Stéphane s’engagea le premier sous la roche et, une fois dans l’ombre, alluma sa torche.

— Suis-moi, murmura-t-il.

Mélinda se retourna, hésita, et finit par rejoindre Stéphane.

— Alors, ce n’est pas mieux que la messe ? demanda-t-il. Partout, des gouttes perlaient. Dans cette atmosphère de silence, les voix rebondissaient sur les parois.

— Si, c’est mieux.

— Tu m’étonnes. Tu sais pourquoi tu vas à l’église, tous les dimanches ?

— Pas vraiment, non. Je suis obligée, c’est tout.

Stéphane avançait prudemment, en tenant la main de la gamine. Le chemin devenait dangereux. Le sol glissait à cause des infiltrations, des irrégularités dans la roche, de la pente invisible. Devant eux, les galeries, numérotées – 86,87,88… – se démultipliaient. Où était-ce inondé ? Quelle direction suivre ?

Stéphane ne pouvait admettre l’idée que dans ces carrières, dans trois ou quatre jours, la petite fille à ses côtés serait retrouvée morte.

— Vraiment joli, s’étonna Mélinda avec ses yeux d’enfant. On continue ?

Stéphane posa la lampe entre eux, les sourcils froncés, et s’agenouilla de nouveau.

— Non, Mélinda, on ne continue plus. C’est terminé. Lentement, il plongea la main sous sa chemise et brandit l’arme blanche. L’enfant voulut crier, mais il lui plaqua la main sur la bouche.

— Non, non ! fit Stéphane. Oh, excuse-moi ! Ne crie pas, je t’en prie ! Écoute-moi et jure de ne pas crier, d’accord ?

Mélinda acquiesça, inquiète.

— Ce couteau, il est pour toi ! Je ne cherche pas à te faire du mal !

— Quoi ?

— Je ne suis vraiment pas doué pour rassurer les gens, moi… Ce couteau, je vais le cacher ici, exactement où nous sommes, le long de la roche.

Il se redressa et déposa l’arme dans une minuscule cavité, à la hauteur de Mélinda.

— Tu vois, là ? Tu retiens bien cet endroit. Nous sommes obligés d’y passer si nous voulons continuer à descendre.

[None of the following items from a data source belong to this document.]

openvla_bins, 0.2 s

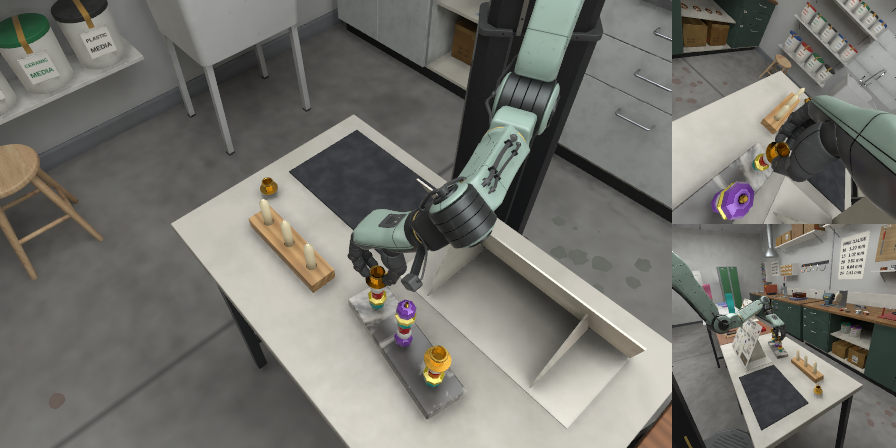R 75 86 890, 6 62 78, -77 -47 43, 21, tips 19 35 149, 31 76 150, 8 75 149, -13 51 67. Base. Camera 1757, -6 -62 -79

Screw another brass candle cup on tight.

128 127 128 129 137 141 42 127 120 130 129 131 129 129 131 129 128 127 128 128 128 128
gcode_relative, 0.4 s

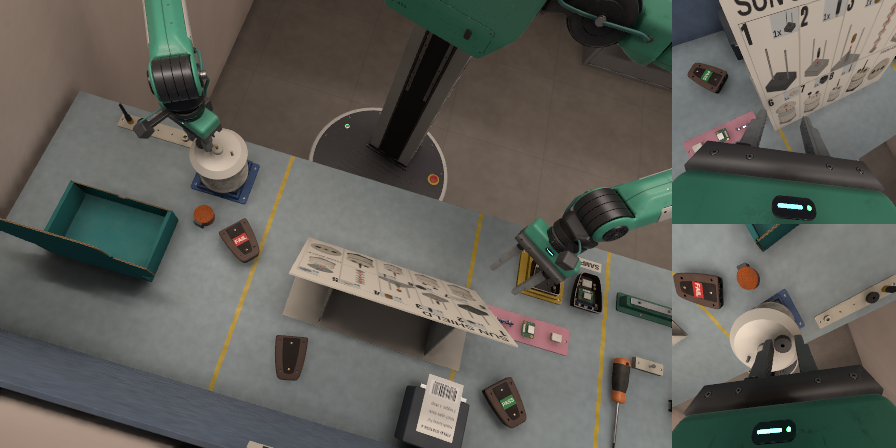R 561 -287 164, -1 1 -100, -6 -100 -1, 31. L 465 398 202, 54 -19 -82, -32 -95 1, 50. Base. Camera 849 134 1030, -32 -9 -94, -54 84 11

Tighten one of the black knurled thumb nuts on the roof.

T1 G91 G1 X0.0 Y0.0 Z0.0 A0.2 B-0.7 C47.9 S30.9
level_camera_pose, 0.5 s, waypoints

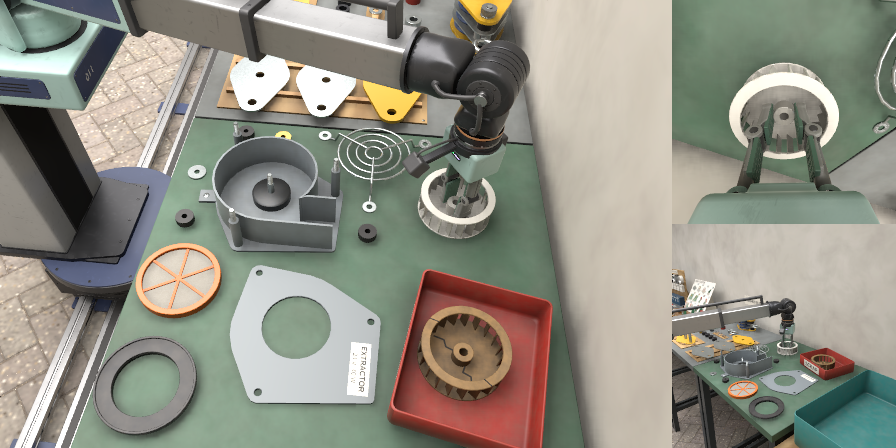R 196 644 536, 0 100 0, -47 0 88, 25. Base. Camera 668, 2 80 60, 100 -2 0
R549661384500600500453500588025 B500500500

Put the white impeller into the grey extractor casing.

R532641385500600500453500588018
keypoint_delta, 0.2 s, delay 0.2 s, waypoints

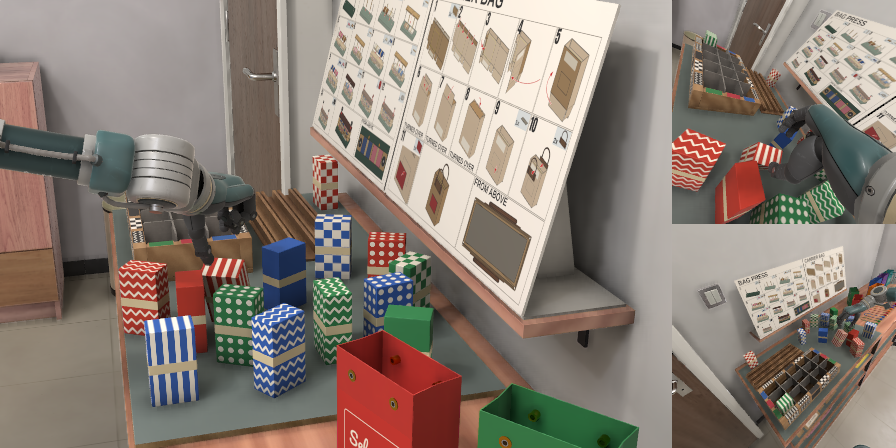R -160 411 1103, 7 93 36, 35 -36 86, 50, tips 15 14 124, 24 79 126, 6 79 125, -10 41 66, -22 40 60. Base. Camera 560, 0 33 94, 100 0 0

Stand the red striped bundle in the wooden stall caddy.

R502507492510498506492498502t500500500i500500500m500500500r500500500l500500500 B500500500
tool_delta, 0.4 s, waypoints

Retiens-le bien, surtout.

— Mais pourquoi tu fais ça ? Pourquoi tu caches un couteau ici ?

— Mélinda, tu ne dois jamais, jamais accompagner un inconnu, tu m’entends ? Je suis un inconnu, et j’aurais pu te faire beaucoup de mal.

— Mais toi tu es gentil, tu…

Stéphane secoua la tête.

— Les inconnus sont toujours gentils. Ils peuvent essayer de te faire rire, te promettre des choses, imiter le Mask, Donald, Mickey ou d’autres personnages, mais tout ceci est faux. Ils agissent ainsi pour t’attirer. Voilà ce que je voulais aussi te montrer en t’amenant ici.

— Oui… Oui, je comprends.

Puis Stéphane s’attela à décrire précisément Hector Ariez avant de dire :

— Si un jour ce monsieur te force à venir par ici et se montre méchant, alors tu prends ce couteau, et tu plantes la lame là, dans son ventre. Et puis tu cours vers la sortie, d’accord ?

— D’accord. Je veux remonter maintenant. J’ai froid.

— On va remonter. Aujourd’hui, nous sommes dimanche, mais mardi ou mercredi, tu devras te méfier de tous les messieurs que tu rencontreras, d’accord ? Tu ne vas pas oublier ce que t’a dit le Mask ? Méfie-toi de tout le monde.

— Je ne vais pas oublier.

— Promets-le-moi. Promets aussi de ne jamais revenir ici.

— Je le promets.

Ils sortirent enfin des galeries. Avant de monter dans la voiture, Stéphane prit dans son coffre un rouleau d’essuie-tout et nettoya les chaussures boueuses de Mélinda.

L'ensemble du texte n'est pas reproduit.